Menurut teks sejarah Fiske, sebuah komite yang beranggotakan 11 orang mengajukan petisi dengan 500 tanda tangan yang mendukung pendirian sepak bola, dan, setelah jajak pendapat menunjukkan bahwa anak laki-laki dan orang tua mereka juga mendukungnya, “komite sekolah regional enam lawan satu suara untuk olahraga.”
***
Saat ini, kisah kebangkitan kepelatihan Brown sudah jelas. Setelah lulus dari Norwich, dia melatih di Hartford High School di Vermont, lalu di Dartmouth, lalu di perguruan tinggi di New England sebagai pelatih kepala atau koordinator pertahanan hingga dia mendapat terobosan besar dan bergabung. Marylandstaf pada tahun 2009. Sejak itu, dia bekerja dari UConn hingga Universitas Boston ke Michigan.
Kini berusia 62 tahun, ia dikenal sebagai salah satu pemain dengan pertahanan paling tajam dalam sepak bola. Kumisnya memiliki akun Twitter parodi sendiri.

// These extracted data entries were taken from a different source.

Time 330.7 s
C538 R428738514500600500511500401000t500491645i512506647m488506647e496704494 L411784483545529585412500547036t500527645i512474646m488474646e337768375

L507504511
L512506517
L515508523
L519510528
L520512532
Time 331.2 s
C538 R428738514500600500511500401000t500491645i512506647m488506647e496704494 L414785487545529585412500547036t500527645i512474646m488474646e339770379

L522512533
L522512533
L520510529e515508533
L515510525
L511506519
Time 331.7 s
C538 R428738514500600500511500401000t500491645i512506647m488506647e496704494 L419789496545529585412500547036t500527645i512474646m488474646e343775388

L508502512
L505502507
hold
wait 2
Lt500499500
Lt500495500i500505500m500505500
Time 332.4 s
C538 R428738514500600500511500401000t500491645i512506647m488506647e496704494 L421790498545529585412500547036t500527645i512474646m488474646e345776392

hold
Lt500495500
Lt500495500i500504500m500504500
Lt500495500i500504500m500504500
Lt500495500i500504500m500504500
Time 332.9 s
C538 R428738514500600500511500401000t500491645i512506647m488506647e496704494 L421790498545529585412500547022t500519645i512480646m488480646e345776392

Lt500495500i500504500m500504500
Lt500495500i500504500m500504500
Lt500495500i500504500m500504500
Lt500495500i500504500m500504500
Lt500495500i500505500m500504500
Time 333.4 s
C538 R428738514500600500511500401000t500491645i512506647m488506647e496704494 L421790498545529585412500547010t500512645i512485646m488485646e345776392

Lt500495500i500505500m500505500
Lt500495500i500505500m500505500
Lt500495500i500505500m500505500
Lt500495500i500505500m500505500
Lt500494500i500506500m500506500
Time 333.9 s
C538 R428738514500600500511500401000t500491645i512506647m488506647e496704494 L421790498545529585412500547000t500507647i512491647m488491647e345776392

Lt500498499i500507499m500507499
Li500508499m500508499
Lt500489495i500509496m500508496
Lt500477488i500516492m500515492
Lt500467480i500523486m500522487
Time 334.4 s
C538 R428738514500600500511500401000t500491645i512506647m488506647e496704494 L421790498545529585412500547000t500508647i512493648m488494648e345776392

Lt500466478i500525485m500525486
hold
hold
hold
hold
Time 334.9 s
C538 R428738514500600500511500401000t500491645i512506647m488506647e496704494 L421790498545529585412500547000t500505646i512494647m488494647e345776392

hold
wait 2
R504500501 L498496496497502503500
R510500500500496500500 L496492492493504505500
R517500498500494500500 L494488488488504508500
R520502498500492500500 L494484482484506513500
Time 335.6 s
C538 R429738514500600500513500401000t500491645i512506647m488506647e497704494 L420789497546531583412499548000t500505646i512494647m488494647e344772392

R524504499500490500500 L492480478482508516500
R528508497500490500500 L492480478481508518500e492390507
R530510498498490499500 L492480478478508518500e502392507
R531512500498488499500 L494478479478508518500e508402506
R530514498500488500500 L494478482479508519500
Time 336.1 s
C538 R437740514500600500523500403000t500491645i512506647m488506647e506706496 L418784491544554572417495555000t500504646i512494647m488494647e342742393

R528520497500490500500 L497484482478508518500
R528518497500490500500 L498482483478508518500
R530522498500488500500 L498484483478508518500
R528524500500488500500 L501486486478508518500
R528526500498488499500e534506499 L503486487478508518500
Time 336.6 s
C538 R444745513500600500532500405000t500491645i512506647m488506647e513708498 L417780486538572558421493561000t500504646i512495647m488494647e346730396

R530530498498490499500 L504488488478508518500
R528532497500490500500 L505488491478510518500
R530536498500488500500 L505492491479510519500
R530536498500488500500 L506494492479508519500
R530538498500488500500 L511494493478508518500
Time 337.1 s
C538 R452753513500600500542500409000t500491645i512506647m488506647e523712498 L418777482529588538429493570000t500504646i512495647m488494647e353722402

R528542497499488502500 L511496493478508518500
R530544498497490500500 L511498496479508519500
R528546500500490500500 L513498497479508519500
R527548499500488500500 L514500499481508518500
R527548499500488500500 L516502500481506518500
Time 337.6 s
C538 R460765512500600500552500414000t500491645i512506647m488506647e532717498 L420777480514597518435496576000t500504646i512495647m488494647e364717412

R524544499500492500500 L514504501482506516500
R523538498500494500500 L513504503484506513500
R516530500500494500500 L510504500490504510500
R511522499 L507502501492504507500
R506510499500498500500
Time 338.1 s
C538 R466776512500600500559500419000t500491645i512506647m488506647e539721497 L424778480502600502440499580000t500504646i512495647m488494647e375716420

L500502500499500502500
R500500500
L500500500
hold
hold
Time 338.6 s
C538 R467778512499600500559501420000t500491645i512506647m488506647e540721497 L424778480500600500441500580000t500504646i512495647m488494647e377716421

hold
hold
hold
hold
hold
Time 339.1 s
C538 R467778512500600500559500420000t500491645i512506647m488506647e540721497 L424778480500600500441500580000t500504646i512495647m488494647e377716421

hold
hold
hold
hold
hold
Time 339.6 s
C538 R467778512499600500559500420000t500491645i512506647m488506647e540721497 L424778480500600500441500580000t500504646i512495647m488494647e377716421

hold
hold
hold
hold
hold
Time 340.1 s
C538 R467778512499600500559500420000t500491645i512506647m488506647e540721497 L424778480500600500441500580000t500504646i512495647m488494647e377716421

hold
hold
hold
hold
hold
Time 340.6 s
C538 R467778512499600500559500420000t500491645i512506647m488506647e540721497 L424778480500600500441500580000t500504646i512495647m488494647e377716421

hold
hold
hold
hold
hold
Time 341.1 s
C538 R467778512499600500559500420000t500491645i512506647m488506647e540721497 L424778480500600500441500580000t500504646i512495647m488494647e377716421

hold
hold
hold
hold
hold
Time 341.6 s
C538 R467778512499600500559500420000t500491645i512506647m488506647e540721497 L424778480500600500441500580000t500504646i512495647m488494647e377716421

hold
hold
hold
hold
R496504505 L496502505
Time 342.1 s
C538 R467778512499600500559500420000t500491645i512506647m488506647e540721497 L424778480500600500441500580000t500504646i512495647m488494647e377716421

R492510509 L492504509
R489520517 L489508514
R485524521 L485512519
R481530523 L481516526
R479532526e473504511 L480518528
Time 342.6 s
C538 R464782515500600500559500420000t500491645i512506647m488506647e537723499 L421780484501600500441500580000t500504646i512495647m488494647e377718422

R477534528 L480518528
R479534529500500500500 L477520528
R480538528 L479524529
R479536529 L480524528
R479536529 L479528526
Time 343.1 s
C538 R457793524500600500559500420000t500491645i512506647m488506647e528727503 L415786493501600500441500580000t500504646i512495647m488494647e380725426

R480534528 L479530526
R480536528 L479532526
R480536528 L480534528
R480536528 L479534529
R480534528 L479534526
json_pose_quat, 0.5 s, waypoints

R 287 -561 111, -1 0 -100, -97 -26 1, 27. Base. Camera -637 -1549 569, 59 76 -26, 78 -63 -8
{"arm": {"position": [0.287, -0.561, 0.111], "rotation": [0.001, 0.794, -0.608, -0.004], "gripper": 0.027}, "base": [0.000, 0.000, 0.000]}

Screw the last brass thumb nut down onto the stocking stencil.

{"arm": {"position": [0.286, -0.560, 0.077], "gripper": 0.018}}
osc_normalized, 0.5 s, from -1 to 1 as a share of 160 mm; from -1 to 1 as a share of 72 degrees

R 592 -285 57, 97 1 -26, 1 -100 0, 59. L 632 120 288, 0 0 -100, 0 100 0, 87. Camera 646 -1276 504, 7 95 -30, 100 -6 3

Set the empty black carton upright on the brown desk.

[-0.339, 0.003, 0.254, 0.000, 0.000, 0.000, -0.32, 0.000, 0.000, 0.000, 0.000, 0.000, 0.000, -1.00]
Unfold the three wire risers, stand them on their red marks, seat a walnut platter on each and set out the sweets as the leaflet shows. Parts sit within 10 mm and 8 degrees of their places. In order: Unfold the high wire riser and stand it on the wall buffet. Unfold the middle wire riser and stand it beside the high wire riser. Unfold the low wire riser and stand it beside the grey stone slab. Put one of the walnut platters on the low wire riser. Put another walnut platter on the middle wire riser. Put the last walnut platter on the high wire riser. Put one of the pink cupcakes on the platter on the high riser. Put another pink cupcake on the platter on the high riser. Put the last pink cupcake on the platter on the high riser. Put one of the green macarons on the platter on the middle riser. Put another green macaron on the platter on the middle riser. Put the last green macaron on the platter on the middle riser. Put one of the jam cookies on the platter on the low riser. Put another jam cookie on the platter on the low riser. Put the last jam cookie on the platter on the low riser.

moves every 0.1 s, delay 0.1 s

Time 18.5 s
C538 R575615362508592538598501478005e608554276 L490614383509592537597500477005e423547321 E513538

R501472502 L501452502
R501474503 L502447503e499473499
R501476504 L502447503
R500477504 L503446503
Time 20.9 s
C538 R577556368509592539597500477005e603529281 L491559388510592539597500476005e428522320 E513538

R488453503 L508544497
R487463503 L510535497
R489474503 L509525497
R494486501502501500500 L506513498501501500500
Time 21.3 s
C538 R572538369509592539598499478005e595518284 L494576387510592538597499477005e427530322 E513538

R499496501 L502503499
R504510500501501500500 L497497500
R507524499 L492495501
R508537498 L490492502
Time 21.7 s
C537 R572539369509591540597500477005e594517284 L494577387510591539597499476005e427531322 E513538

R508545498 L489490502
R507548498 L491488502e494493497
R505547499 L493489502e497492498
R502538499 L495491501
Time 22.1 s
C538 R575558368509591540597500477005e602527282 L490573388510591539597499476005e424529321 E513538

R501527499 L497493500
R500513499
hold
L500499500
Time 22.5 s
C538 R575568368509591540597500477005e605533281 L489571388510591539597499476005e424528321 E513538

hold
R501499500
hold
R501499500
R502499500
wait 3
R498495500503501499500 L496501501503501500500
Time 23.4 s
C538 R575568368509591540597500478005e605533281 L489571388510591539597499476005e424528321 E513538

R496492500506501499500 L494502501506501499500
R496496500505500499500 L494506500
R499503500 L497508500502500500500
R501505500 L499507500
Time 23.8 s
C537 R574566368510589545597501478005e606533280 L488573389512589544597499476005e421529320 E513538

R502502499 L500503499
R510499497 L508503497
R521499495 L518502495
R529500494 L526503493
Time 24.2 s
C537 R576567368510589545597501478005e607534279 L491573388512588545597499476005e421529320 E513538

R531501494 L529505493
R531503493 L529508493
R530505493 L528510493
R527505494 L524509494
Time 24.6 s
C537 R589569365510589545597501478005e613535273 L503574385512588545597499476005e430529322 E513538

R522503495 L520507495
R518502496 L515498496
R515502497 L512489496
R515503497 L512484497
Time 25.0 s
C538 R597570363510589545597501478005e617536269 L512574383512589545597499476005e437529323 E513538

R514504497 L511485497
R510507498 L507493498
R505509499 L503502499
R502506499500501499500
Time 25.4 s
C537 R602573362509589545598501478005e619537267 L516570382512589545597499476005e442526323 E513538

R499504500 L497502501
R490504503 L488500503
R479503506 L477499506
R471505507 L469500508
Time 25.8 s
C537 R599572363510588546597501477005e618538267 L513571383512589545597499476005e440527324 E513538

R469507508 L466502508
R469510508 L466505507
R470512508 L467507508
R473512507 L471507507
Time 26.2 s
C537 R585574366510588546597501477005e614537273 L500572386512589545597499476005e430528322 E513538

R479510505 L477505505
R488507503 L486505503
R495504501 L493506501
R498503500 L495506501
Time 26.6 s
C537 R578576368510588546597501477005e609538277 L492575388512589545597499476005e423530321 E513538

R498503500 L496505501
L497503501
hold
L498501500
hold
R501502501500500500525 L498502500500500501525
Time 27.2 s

Musim gugur yang lalu, sekelompok teman lama Brown dari Spencer datang ke Ann Arbor untuk menyaksikan dia berlatih melawannya negara bagian Penn. Rich dan Cole ada di sana, begitu pula Roger Pontbriand, Al Miner, Steve Cassavant, Steve Anderson, Rusty Snow, dan Chip Bibaud.
Mereka bermain golf, menonton pertandingan Tigers, dan menonton Patriots. Itu adalah reuni yang penuh dengan olahraga, seperti dulu.
Dan ketika hari Sabtu tiba, mereka pergi ke Stadion Michigan – tempat yang dapat menampung hampir 10 kali lipat populasi Spencer – dan melihat panggung di mana Brown sekarang menjadi pelatih.
“Anda akan melihat tujuh orang berusia 62 tahun dengan mulut terbuka lebar ketika kita sampai di Rumah Besar,” kata Rich.
“Saya tidak bisa mempercayai 110.000 orang,” kata Snow. “Itu gila.”
Mereka tidak memiliki sepak bola seperti itu di Spencer. Tapi mereka punya Brown. Dan pada titik ini, mungkin akan terjadi hal yang sama.